A Son in Glory

A Son in Glory October 30, 2012

My pastoral colleague, Toby Sumpter, has just come out with a wonderful commentary on Job, Job Through New Eyes: A Son for Glory . I am biased in favor of my friend, but I’m confident that even an unbiased reader will find a lot to like.

Toby reads Job as something more than theodicy or a meditation on suffering, something more than a story of loss and restoration. He sees in Job a theology of glorification, as Job moves from his original priestly role (sacrificing for his sons) through the royal contentions with his friends (like Girard, Toby thinks that Job is a king surrounded by envious, grasping counselors) toward his climactic prophetic encounter with the God of the storm cloud.

He argues that when Yahweh shows up, “he is not merely putting Job ‘back in his place.’ Yahweh does not want Job to stay where he is . . . .

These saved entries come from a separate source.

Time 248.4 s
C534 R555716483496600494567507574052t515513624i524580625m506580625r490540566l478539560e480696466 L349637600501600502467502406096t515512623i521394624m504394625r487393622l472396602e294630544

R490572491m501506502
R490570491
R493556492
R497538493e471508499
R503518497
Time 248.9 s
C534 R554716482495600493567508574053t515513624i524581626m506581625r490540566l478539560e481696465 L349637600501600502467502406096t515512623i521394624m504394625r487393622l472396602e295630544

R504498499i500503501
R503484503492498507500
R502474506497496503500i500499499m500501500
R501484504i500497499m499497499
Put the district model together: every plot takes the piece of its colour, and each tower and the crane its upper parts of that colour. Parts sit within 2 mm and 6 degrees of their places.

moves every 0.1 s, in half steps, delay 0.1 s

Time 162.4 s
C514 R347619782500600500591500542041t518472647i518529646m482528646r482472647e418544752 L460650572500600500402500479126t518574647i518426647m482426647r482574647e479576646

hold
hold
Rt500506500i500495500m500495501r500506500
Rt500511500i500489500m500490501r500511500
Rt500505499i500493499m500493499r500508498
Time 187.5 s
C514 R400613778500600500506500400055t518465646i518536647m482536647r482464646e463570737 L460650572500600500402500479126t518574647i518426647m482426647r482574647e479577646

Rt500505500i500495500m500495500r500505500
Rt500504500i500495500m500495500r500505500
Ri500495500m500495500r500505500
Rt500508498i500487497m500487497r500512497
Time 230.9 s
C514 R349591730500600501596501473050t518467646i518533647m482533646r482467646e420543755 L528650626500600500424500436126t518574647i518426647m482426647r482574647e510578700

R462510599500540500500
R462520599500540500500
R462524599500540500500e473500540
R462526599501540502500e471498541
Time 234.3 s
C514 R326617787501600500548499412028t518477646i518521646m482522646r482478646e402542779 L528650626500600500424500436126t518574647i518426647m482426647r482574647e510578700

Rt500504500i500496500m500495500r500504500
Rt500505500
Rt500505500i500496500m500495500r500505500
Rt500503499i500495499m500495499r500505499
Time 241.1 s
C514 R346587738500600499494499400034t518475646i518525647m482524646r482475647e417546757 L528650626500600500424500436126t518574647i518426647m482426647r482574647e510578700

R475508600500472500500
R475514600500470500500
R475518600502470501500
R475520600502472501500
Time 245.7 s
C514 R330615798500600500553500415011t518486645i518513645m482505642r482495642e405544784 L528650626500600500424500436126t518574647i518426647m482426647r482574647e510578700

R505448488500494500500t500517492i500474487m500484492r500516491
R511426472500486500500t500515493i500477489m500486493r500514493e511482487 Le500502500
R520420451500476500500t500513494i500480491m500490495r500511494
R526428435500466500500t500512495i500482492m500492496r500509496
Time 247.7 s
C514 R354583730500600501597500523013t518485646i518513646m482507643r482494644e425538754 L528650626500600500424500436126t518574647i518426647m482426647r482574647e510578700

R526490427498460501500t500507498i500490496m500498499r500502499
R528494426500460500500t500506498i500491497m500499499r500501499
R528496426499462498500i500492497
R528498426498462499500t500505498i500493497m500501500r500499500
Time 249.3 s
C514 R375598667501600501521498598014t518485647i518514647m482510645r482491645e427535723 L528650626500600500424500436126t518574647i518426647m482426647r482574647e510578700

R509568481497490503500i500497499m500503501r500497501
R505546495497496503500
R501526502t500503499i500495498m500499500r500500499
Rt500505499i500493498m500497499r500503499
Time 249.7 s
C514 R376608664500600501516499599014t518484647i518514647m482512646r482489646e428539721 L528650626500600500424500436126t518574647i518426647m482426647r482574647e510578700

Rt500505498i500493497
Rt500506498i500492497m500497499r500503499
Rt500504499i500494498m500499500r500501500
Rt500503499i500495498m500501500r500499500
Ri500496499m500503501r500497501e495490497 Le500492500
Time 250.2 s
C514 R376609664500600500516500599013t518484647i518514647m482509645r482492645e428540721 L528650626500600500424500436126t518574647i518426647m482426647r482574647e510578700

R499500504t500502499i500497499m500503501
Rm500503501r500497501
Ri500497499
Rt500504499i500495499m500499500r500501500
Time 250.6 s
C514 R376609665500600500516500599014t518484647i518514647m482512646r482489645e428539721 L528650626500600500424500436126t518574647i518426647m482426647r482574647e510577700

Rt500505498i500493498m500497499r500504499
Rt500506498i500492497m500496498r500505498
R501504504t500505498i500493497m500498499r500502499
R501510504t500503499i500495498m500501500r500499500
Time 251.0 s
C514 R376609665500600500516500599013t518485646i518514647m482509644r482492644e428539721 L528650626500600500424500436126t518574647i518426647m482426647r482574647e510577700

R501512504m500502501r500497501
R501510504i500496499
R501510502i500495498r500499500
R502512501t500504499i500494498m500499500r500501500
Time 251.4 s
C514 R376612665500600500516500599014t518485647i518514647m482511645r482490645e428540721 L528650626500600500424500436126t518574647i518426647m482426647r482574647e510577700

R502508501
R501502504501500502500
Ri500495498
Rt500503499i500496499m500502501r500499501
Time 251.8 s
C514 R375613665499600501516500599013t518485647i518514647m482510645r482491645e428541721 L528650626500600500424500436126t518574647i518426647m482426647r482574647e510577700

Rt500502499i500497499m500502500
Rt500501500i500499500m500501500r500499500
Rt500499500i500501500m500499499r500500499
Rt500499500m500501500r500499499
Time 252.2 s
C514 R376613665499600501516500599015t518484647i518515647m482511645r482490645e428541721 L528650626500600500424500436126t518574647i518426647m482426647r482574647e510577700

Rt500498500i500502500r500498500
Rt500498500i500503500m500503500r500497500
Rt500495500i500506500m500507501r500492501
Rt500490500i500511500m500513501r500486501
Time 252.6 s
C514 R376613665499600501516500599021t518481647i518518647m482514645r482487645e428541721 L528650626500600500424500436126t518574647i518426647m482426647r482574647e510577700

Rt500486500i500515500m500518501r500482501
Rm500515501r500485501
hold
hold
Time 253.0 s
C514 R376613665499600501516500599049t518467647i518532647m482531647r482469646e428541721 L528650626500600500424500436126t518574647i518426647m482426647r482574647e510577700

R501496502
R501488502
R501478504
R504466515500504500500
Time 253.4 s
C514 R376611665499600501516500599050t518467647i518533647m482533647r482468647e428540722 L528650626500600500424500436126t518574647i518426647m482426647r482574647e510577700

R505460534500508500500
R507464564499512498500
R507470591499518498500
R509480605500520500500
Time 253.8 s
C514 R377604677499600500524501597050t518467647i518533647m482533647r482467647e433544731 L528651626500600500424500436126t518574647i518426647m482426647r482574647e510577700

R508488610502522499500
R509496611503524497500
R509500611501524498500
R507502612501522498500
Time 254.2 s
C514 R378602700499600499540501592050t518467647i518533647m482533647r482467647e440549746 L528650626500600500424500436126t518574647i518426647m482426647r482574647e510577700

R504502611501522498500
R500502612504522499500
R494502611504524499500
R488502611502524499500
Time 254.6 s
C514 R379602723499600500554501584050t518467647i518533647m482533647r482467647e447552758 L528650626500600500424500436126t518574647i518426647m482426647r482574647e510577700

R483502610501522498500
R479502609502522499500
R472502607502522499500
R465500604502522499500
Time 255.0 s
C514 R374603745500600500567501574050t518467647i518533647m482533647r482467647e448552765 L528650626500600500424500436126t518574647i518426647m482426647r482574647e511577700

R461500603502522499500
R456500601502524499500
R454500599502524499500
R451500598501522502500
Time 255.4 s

“the entire book up to this point has been thrusting Job forward. Job has been struck and he has suffered, but he is being made perfect through suffering. He is going from perfect to perfected. He is being draw up into the Spirit-wind presence of his Father . . . Job has moved from being a great son in the east who was not among the ‘sons of God’ to becoming a son who stands before his Maker and Father and talks with him” (p. 179).

This, Toby shows, is what Job wanted all along. When he longed to die, he was longing to be with God; he was longing for vindication and judgment in the presence of God.

It’s a unique reading of Job, lively and edifying.